FIG. 5 illustrates a plane view of the proximal end 118 of the nozzle 116. As shown, the proximal end 118 of the nozzle 116 may include the air channel inlet 204 that is configured to receive air from the supply line 122, and the reductant channel inlet 206 that is configured to receive reductant from the supply line 122. In some examples, the air channel inlet 204 may extend substantially around the reductant channel inlet 206 to encircle the reductant channel inlet 206. Additionally, although the holes 212 are shown as being substantially cylindrical, the holes 212 may include alternative cross-sections, such as being substantially ovular, substantially square, substantially trapezoidal, and so forth.

FIG. 6 illustrates a plane view of the distal end 120 of the nozzle 116. As shown in FIG. 6, the spray channel outlets 124 may be substantially evenly distributed around the longitudinal axis 200 of the nozzle 116 such that, for example, pairs of the spray channel outlets 124 may be substantially diametrically opposed from one another. In some instances, the spray channel outlets 124 may be substantially circular, substantially ovular, and/or any other shape. Additionally, while FIG. 6 illustrates a certain number of spray channel outlets 124, the nozzle 116 may include more than or less than six spray channel outlets 124.

FIG. 7 illustrates a cross-sectional view of the nozzle 116, taken along a plane that defines the longitudinal axis 200 of the nozzle 116. As shown in FIG. 7, the nozzle 116 includes a nozzle body 700 that extends between the proximal end 118 of the nozzle 116 and the distal end 120 of the nozzle 116, and along the longitudinal axis 200 of the nozzle 116. As shown in FIG. 7, the nozzle body 700 may define and/or include an interior, channels, passageways, structures, etc. disposed internal to the exterior surface 202 of the nozzle 116. For instance, as shown in FIG. 7, the nozzle 116 may include an inner tube 702 defined by the nozzle body 700. The inner tube 702 may extend from the proximal end 118 of the nozzle 116 to a terminal end 704 of the inner tube 702, spaced apart from the proximal end 118, and in a direction of the longitudinal axis 200 of the nozzle 116. In some embodiments, the inner tube 702 may comprise a substantially cylindrical, substantially hollow structure, and the inner tube 702 may be substantially centrally located within the nozzle 116. In some instances, the inner tube 702 may couple to the washer 214 such that the air channel 208 is disposed around the inner tube 702. That is, the washer 214 may suspend the inner tube 702 within the nozzle 116, where the air channel 208 encircles the inner tube 702 or the inner tube 702 is disposed within the second channel 208. Additionally, as can be seen in at least FIGS. 2 and 7, the washer 214 may be defined by the nozzle body 700.

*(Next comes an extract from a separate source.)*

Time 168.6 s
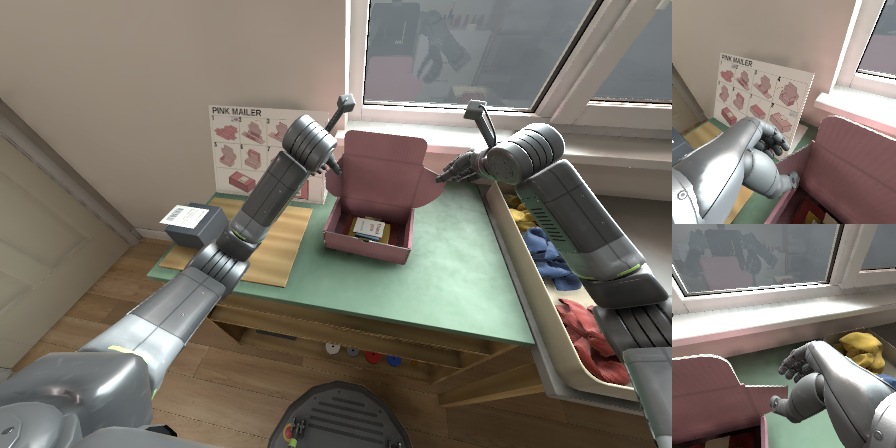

The inner tube 702 may define a least a portion of the reductant channel 210. For example, the inner tube 702 may include an inner surface 706 extending from the proximal end 118 of the nozzle 116 to the terminal end 704 of the inner tube 702. The inner surface 706 may define a least a portion of the reductant channel 210.

The inner tube 702 may also include an outer surface 708, radially spaced apart from the inner surface 706 of the inner tube 702 and the reductant channel 210, relative to the longitudinal axis 200 of the nozzle 116. The outer surface 708 may extend, from a position proximal to the washer 214, in a direction along the longitudinal axis 200 of the nozzle 116 towards the terminal end 704 of the inner tube 702. The outer surface 708 of the inner tube 702 may also define at least a portion of the air channel 208.

While FIG. 7 illustrates the washer 214 as being offset from the proximal end 118 of the nozzle 116 at a particular distance along a length of the longitudinal axis 200, in some instances, the washer 214 may be spaced closer to or farther from the proximal end 118 of the nozzle 116. Additionally, as noted above, although FIG. 7 illustrates the nozzle body 700 including the washer 214 and the inner tube 702, other configurations may be implemented as well. For instance, the nozzle body 700 may include pegs, bars, walls, or other protrusions may radially extend from the inner tube 702 to suspend the inner tube 702 within the nozzle 116. These protrusions may be spaced about the longitudinal axis 200 of the nozzle 116, whereby air may flow into the air channel 208 via spaces or gaps interposed between adjacent protrusions.

The terminal end 704 of the inner tube 702 may enclose the reductant channel 210 and may include a first side 710 and a second side 712. The first side 710 may comprise an end of the reductant channel 210, and the first side 710 may be disposed internal to the outer surface 708 of the inner tube 702 and spaced apart from the proximal end 118 of the nozzle 116 along the longitudinal axis 200. The second side 712 may be disposed external to the inner surface 706 of the inner tube 702 or external to the reductant channel 210.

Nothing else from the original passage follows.